SUMATERA UTARA, BATU BARA - Dewan Pengurus Cabang Federasi Serikat Buruh Niaga, Informatika, Keuangan, Perbankan dan Aneka Industri Kab. Batu Bara, afiliasi Konfederasi Serikat Buruh Seluruh Indonesia (DPC FSB NIKEUBA KSBSI) Prov. Sumatera Utara, menyoroti Program Pendaftaran Tanah Sistematis Lengkap (PTSL) yang dijalankan sejak 2017 di Kab. Batu Bara, dinilai belum sepenuhnya berjalan efektif.
Dahnil Fahmi SH, Sekretaris DPC FSB NIKEUBA KSBSI Kab. Batu Bara mengatakan, berdasarkan hasil kajian dan temuan lapangan, ditemukan, adanya potensi kehilangan pendapatan daerah yang mencapai 7 miliar akibat lemahnya koordinasi antara Badan Pertanahan Nasional (BPN) Perwakilan Kab.
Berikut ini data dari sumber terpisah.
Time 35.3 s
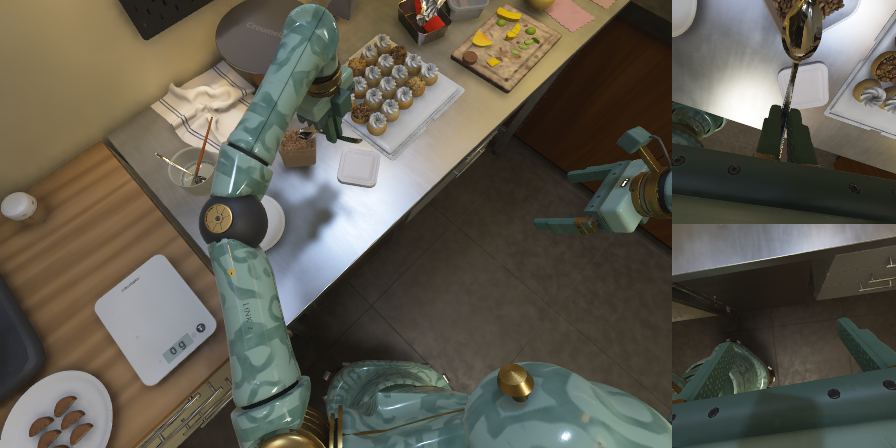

Batu Bara dengan Badan Pendapatan Daerah (Bapenda) Kab. Batu Bara.
Dahnil mengungkapkan, Kab Batu Bara berdiri berdasarkan Undang-Undang Nomor 5 Tahun 2007, sebagai hasil pemekaran dari Kabupaten induk (Asahan-red), namun, sejak diresmikan pada 15 Juni 2007, Batu Bara, baru memiliki kantor perwakilan BPN pada tahun 2021. Namun begitu, hingga kini belum berstatus kantor pertanahan definitif.
Lemahnya Koordinasi
Menurut Dahnil, Program PTSL merupakan kebijakan nasional Kementerian Agraria dan Tata Ruang/Badan Pertanahan Nasional (ATR/BPN) yang bertujuan memberikan kepastian hukum atas kepemilikan tanah secara gratis. Program ini diatur dalam Permen ATR/BPN No. 12 Tahun 2017 dan diperkuat oleh Instruksi Presiden No. 2 Tahun 2018, untuk mempercepat pendaftaran tanah di seluruh Indonesia.
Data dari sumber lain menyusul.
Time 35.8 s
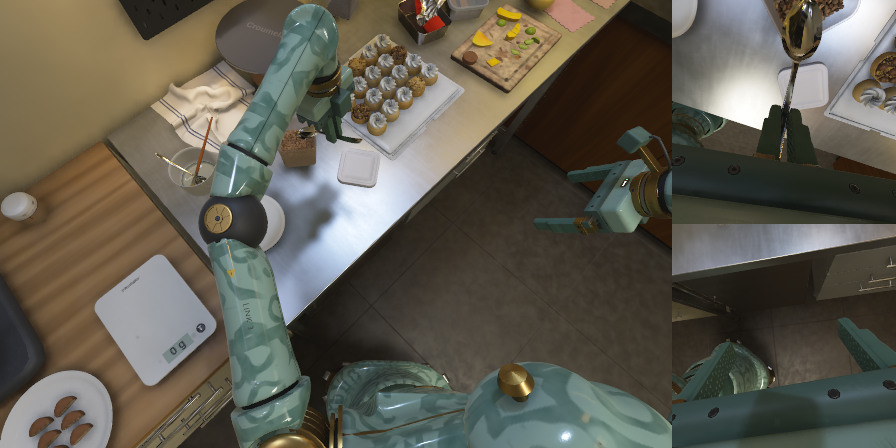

"Namun, hasil kajian di lapangan menunjukkan sejumlah persoalan di Batu Bara. Salah satunya, sertifikat tanah dapat diterbitkan meski Bea Perolehan Hak atas Tanah dan Bangunan (BPHTB) masih terutang atau nuggak, sebagaimana diatur dalam Pasal 33 Permen ATR/BPN." kata Dahnil, dalam keterangan resminya kepada Wartawan, Rabu (15/10/2025).
"Kondisi ini menyebabkan banyak warga pemilik sertifikat tidak mengetahui adanya kewajiban pajak yang belum dibayarkan." tandasnya.
Selain itu, sambung Danil, BPN Batu Bara disebut tidak pernah menyampaikan data wajib pajak BPHTB terutang kepada Pemerintah Kabupaten melalui Bapenda sebagaimana diamanatkan dalam regulasi. Data yang dimaksud meliputi identitas peserta, luas dan letak tanah, serta nomor sertifikat, yang seharusnya diserahkan setiap tiga bulan sekali.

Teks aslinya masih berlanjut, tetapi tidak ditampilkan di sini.